Tested by the above article of the statute, it must be held that the citation in this case was fatally defective, for the reason that It failed to state the true date of the filing of plaintiff's petition. The appellate courts of this state, by an unbroken line of decisions, have held that the provision of the above-quoted statute with reference to the statement in the citation of the true date of the filing of plaintiff's petition is mandatory, and that a Judgment by default, in the absence of such statement in the citation, is void. There is nothing to be gained by a further discussion of this matter, and we are constrained to sustain the above assignment and reverse this judgment. Durham v. Betterton,79 Tex. 223, 14 S.W. 1060; Pruitt v. State, 92 Tex. 434, 49 S.W. 366; Simms v. Miears, 190 S.W. 544.

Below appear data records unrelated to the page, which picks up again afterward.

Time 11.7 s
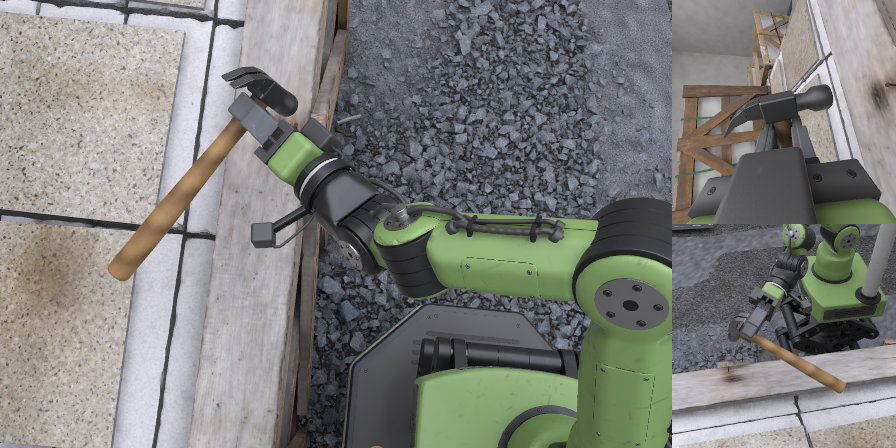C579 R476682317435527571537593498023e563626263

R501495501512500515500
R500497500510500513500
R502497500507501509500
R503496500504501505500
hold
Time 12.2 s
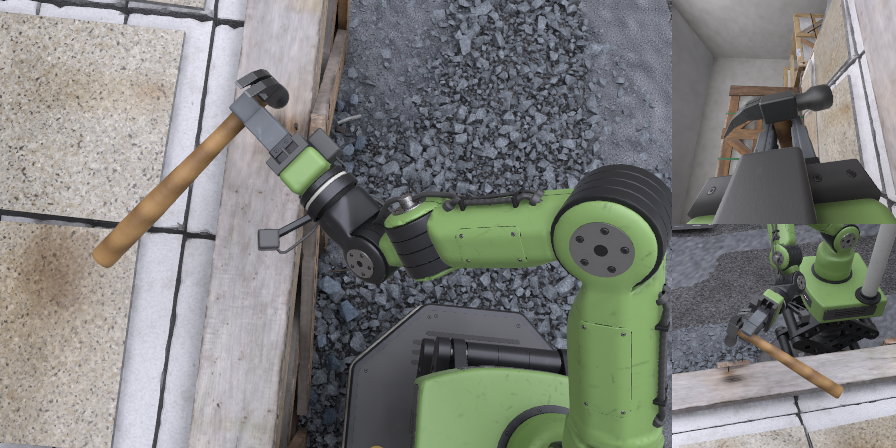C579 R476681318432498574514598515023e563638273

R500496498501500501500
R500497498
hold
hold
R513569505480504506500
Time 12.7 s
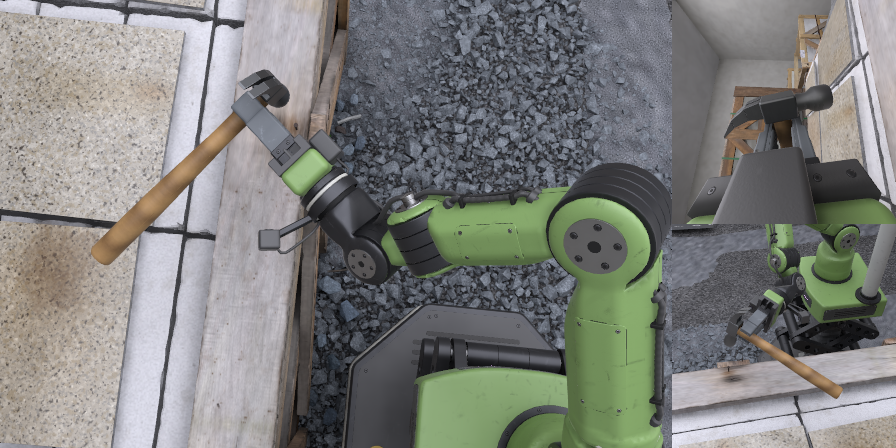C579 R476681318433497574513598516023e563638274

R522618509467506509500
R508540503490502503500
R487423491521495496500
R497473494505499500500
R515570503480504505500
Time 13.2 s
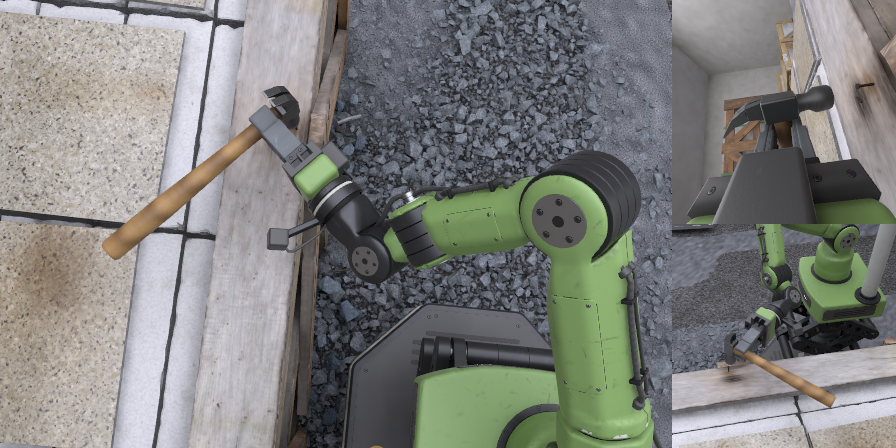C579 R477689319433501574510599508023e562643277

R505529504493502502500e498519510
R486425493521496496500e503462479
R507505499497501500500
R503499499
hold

Several months subsequent to the date of the filing of the transcript in this case in the Third Court of Civil Appeals, defendant in error filed a motion in that court praying that the cause be dismissed from the docket of the court, basing the motion on the ground that the return made by the sheriff on the citation in error served upon the defendant in error was defective, and defendant in error claimed that by reason of that fact the Court of Civil Appeals acquired no jurisdiction to revise the judgment.
We think this contention is incorrect, and that the defect in the sheriff's return, if it was such, was nothing more than a defective return, and that at most it was but an irregularity, and the return itself could have been amended, if necessary, and that such irregularity was not of such nature as to deprive the appellate court of jurisdiction to determine the cause; and since the motion to dismiss for the reason stated was not filed within 30 days after the transcript was filed in the Court of Civil Appeals, the motion came too late under rule 8 (142 S.W. xi) governing proceedings in the Courts of Civil Appeals, and therefore the motion could not be sustained.
From what we have said, it follows that the judgment of the trial court must be reversed, and the cause remanded; and it is so ordered.